In reply to comment #5
If any of these CONFIG_CHANGE records is to be changed, they all need to be changed ...
Agreed. But 2 of them cause 95% of the search problem. I'd rather fix these two and agree on how to do it and then come back for the others another day.
Sure, this is a good start, and it should be a priority to go in early. I'm just wary of the issue being closed prematurely before the rest are addressed.
@rgbriggs @stevegrubb we're spreading the discussion out across the mailing list and this GH issue, which is not good. Since we have a thread going on the mailing list, let's keep the discussion there for right now.

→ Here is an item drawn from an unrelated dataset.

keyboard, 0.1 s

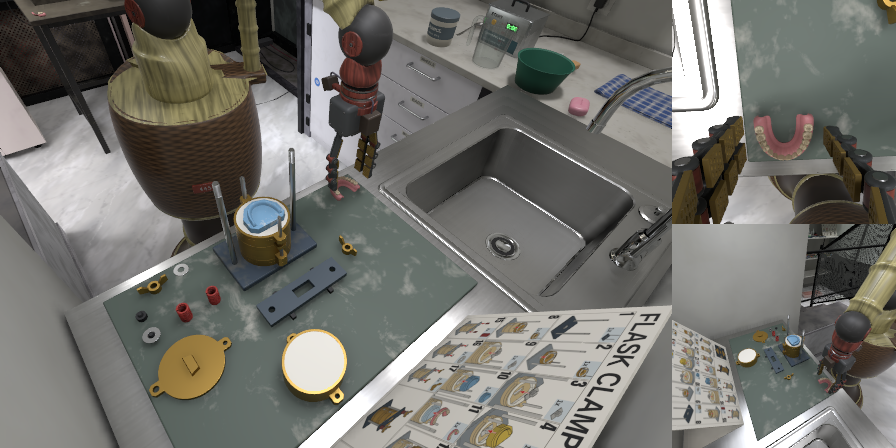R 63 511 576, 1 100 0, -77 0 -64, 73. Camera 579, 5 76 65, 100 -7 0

While not the most recent patchset submission, this thread has a good discussion of the problems.
The sources of AUDIT_CONFIG_CHANGE records and their current [and proposed] fields:
audit_log_config_change
[op] %s old auid ses subj res
audit_log_rule_change
auid ses subj op key list res
audit_log_common_recv_msg ADD/DEL_RULE
pid uid auid ses subj [op] audit_enabled res
audit_log_common_recv_msg TRIM
pid uid auid ses subj op res
audit_log_common_recv_msg MAKE_EQUIV
pid uid auid ses subj op old new res
audit_log_common_recv_msg TTY_SET
pid uid auid ses subj op old-enabled new-enabled old-log_passwd new-log_passwd res
audit_mark_log_rule_change
auid ses op path key list res
audit_tree_log_remove_rule
op dir key list res
audit_watch_log_rule_change
auid ses op path key list res
audit_seccomp_actions_logged
op actions old-actions res
v3-1/4 upstreamed: 53fc7a01df51 ("audit: give a clue what CONFIG_CHANGE op was involved") v3-3/4 upstreamed: 9e36a5d49c3 ("audit: hand taken context to audit_kill_trees for syscall logging") v4 posted (fixup v3-2/4) ("audit: add syscall information to CONFIG_CHANGE records") https://lkml.org/lkml/2019/1/18/970 https://www.redhat.com/archives/linux-audit/2019-January/msg00067.html
v4 upstreamed: dc7ef993460e ("audit: add syscall information to CONFIG_CHANGE records")
This event should be a simple record with the following fields: pid, uid, auid, tty, session, context, comm, exe (in this order) + old value + new value if applicable.